Surgical treatment of severe scoliosis and kyphoscoliosis by stages.
- Author:
Rong TAN
1
;
Hua-Song MA
;
De-Wei ZOU
;
Ji-Gong WU
;
Zhi-Ming CHEN
;
Xue-Feng ZHOU
;
Jian-Wei ZHOU
Author Information
- Publication Type:Journal Article
- MeSH: Adolescent; Child; Female; Humans; Kyphosis; diagnostic imaging; surgery; Male; Radiography; Scoliosis; diagnostic imaging; surgery; Treatment Outcome
- From: Chinese Medical Journal 2012;125(1):81-86
- CountryChina
- Language:English
-
Abstract:
BACKGROUNDAlthough previous reports had reported the use of temporary internal distraction as an aid to correct severe scoliosis, two-stage surgery strategy (less invasive internal distraction followed by posterior correction and instrumentation) has never been reported in the treatment of patients with severe spinal deformity. This study aimed to report the results of the surgical treatment of severe scoliosis and kyphoscoliosis by two-stage and analyse the safety and efficacy of this surgical strategy in the treatment of severe spinal deformities.

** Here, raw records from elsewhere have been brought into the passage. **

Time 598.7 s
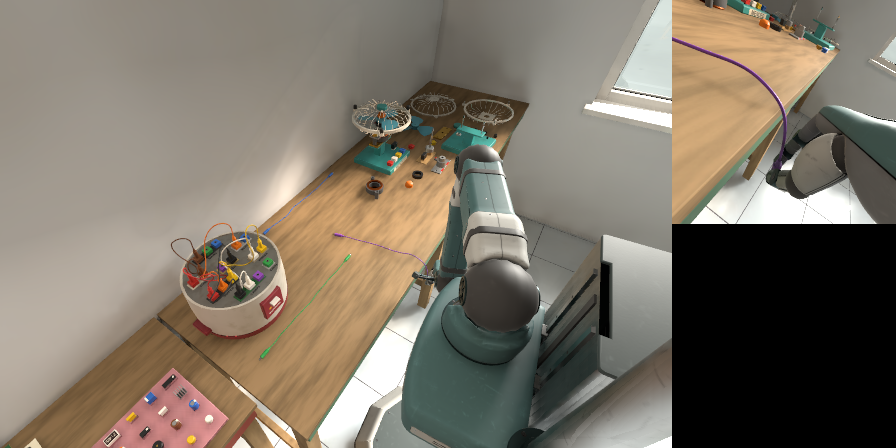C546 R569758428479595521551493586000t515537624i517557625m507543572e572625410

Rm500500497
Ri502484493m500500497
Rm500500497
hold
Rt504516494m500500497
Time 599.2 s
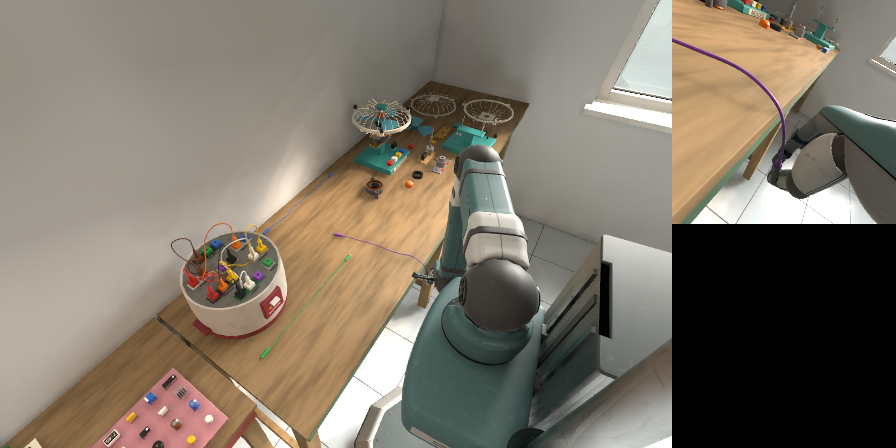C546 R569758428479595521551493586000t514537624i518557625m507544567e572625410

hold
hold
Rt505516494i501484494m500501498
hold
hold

METHODSA total of 15 patients with severe scoliosis, kyphoscoliosis or kyphosis who underwent two-stage surgeries (less invasive internal distraction followed by posterior correction and instrumentation) were studied based on hospital records. Pretreatment radiographs and radiographs taken after first surgery (internal distraction by two small incisions), before second surgery (posterior correction, instrumentation and fusion), one week after second surgery and final follow-up were measured. Subjects were analyzed by age, gender, major coronal curve magnitude, flexibility of major curve, major sagittal curve magnitude before first surgery, after first surgery, before second surgery, after second surgery and at final follow-up. Complications related to two-stage surgeries were noted in each case.
RESULTSThe average major curve magnitude was 129.4° (range, 95° to 175°), reduced 58.9° or 45.4% after first stage surgery and reduced 30.6° or 24.6% after second stage surgery. The loss of correction during the interval between two surgeries was 7.1%. The total major coronal curve correction was 81.4° or 62.9%. At the final follow up, the average loss of correction of major coronal curve was 3.9° and the final average correction rate was 59.7%. The average major sagittal curve magnitude was 80.3° (range, 30° to 170°), and the total major sagittal curve correction was 48.2°. Loss of correction averaged 4.0° for major sagittal curve and the final correction averaged 42.2°. Clinical complications were noted in the peri-operative and long-term periods.
CONCLUSIONSTwo-stage surgery was a safe and effective surgical strategy in this difficult population. Using two-small-incision technique, the first stage surgery was less invasive. No permanent neurologic deficit was noted in this series.